Tuesday, August 31st, 2010
10:35 am
[pastorlenny]
Christology

In the beginning was the Word, and the Word was with God, and the Word was God. He was in the beginning with God. All things were made through Him, and without Him nothing was made that was made. In Him was life, and the life was the light of men. -John 1:1-4

It is very tempting for preachers to try to teach people how to be Christians—and to thereby make the person of the Christ only incidental to some instruction about how to “get saved” or how to “lead a victorious life.”

But sometimes (if not most of the time) it is good for us to simply be reminded about Christ Himself—His nature, His redemptive work, and His great purpose.

So we started out last Sunday by looking first at John 1. Here we have a powerful affirmation of the divinity of Christ. The Word is God.

John also proclaims Jesus as the very source of life. This is essential to a right understanding of our gospel. When we read that “the wages of sin is death,” for example, we don’t have to think in terms of God as some kind of moral accountant doling out death every time someone breaks a rule.  Instead, we can understand that the Godhead, through the person of the Son, continually makes provision for us to live. So when we separate ourselves from that provision, death is the natural consequence or “wage.”

This is a good antidote to a strictly juridical view of salvation—wherein a loving Jesus somehow bribes a bloodthirsty Father into pretending that we are morally good, so that He doesn’t cast us eternally into hell just because we were somewhat rebellious in our teens and/or cheated on our income tax.

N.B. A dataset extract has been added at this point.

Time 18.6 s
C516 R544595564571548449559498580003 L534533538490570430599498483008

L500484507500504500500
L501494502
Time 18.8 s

The opening of John 1 also gives us some sense of the particular role that the eternally begotten Son plays in the Godhead. We know that our triune God is three persons sharing a common substance. But they do seem to have distinct roles in the divine economy.

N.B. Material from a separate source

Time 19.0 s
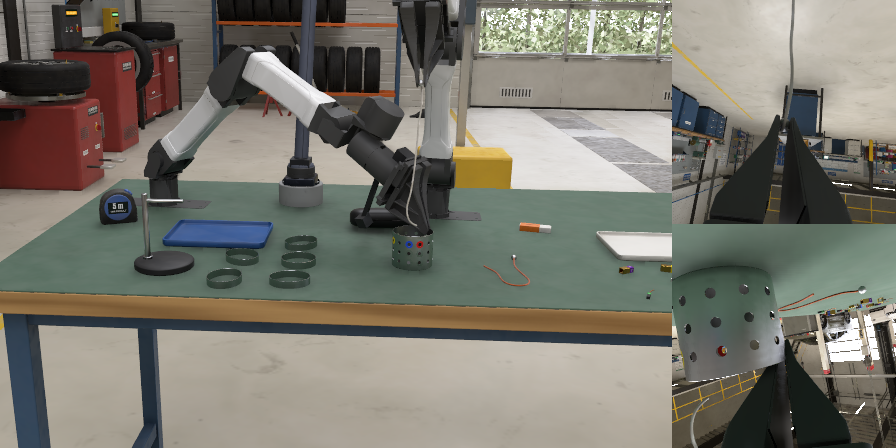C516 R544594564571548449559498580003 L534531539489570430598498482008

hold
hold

We don’t have to get too doctrinaire about defining the specific part that the Son plays in this economy, but it does seem that the Word here is the agency through which the Godhead projects itself into the material cosmos. God makes everything through the Word. The fullness of the Godhead enters the world bodily through the incarnation of Christ. And at the end of things, this same Christ will come to the world visibly to gather us to Himself.

We may suggest on this basis that the theophanies of the Hebrew scriptures similarly point to the Son as this agency of divine manifestation. Nebuchadnezzar,for example, says that the fourth one he sees present with Shadrach, Meshach and Abed-nego in the fiery furnace is “like the son of God.” Some will argue for Melchizedek—the “righteous king” to whom Abraham tithed and who is the type for the priesthood of the new covenant—as a pre-incarnate manifestation of the Son.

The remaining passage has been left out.